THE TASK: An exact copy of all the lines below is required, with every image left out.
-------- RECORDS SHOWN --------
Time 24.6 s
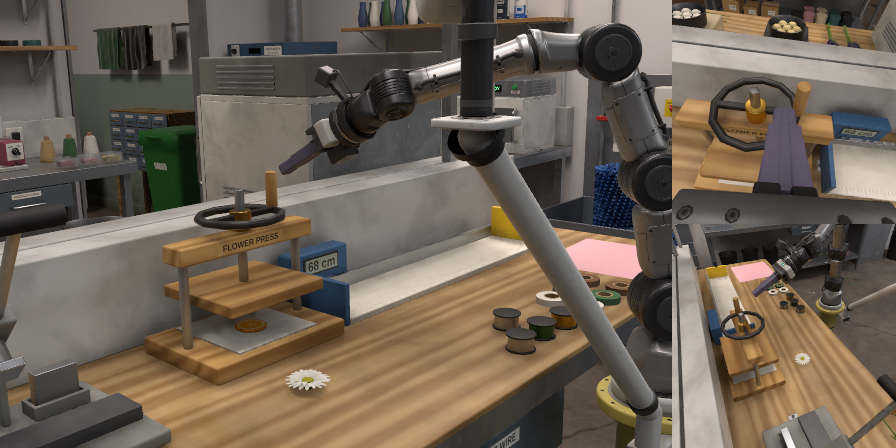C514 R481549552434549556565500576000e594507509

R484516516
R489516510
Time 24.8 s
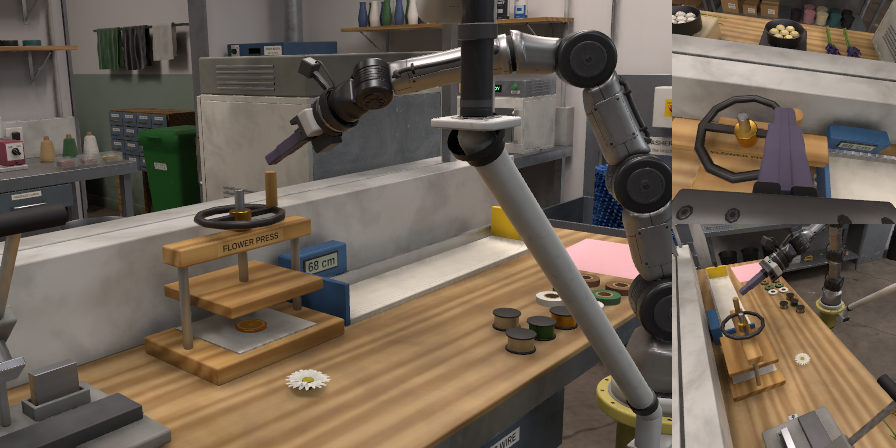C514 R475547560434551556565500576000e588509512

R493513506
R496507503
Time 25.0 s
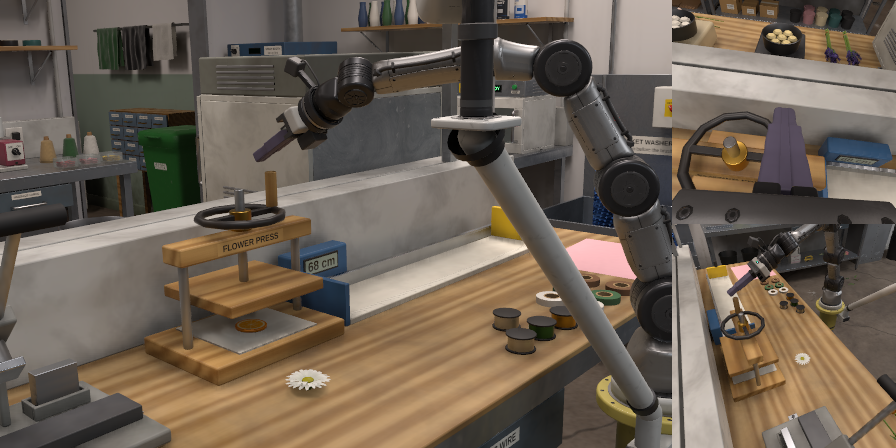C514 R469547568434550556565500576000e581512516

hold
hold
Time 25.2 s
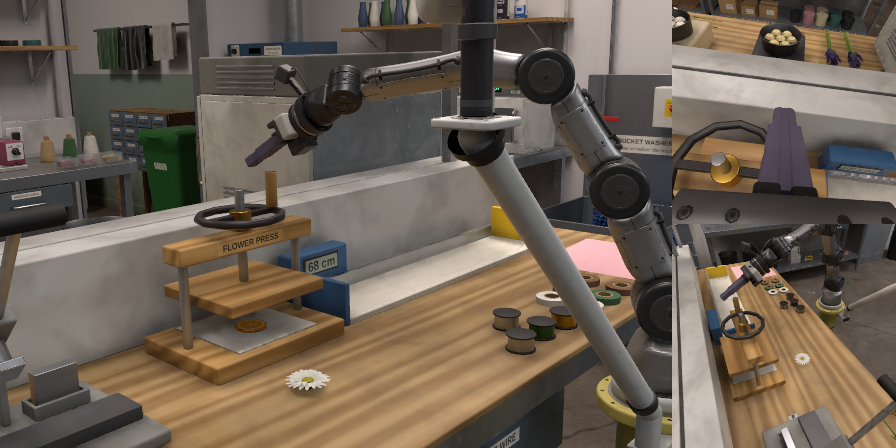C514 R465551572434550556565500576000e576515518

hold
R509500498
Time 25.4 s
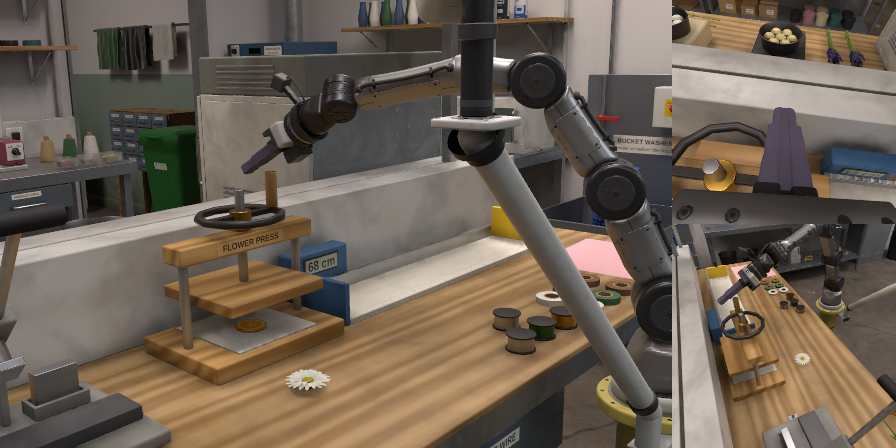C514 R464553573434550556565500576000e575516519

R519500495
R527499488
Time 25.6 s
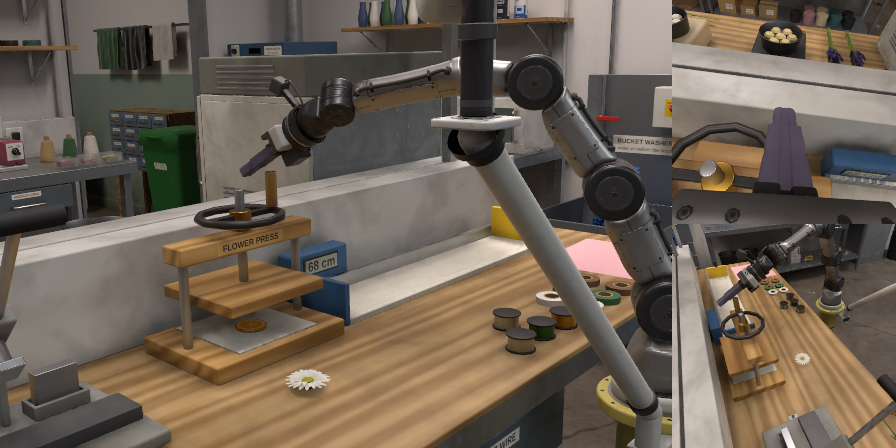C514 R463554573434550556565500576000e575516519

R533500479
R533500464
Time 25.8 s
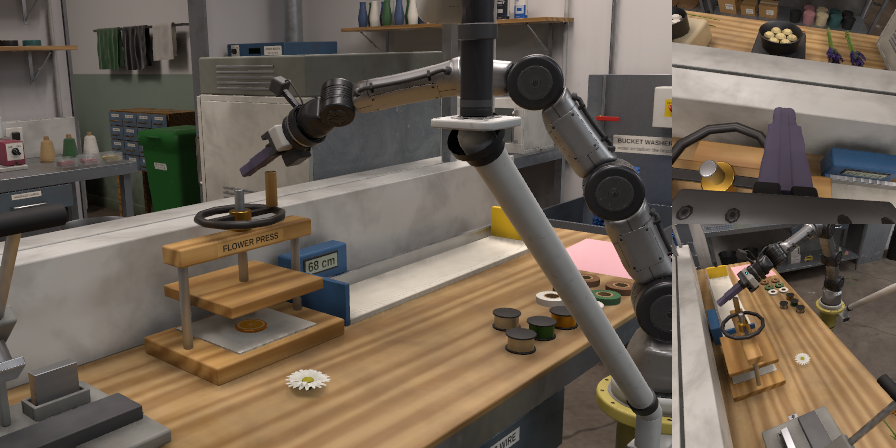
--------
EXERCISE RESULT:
Time 24.6 s
C514 R481549552434549556565500576000e594507509

R484516516
R489516510
Time 24.8 s
C514 R475547560434551556565500576000e588509512

R493513506
R496507503
Time 25.0 s
C514 R469547568434550556565500576000e581512516

hold
hold
Time 25.2 s
C514 R465551572434550556565500576000e576515518

hold
R509500498
Time 25.4 s
C514 R464553573434550556565500576000e575516519

R519500495
R527499488
Time 25.6 s
C514 R463554573434550556565500576000e575516519

R533500479
R533500464
Time 25.8 s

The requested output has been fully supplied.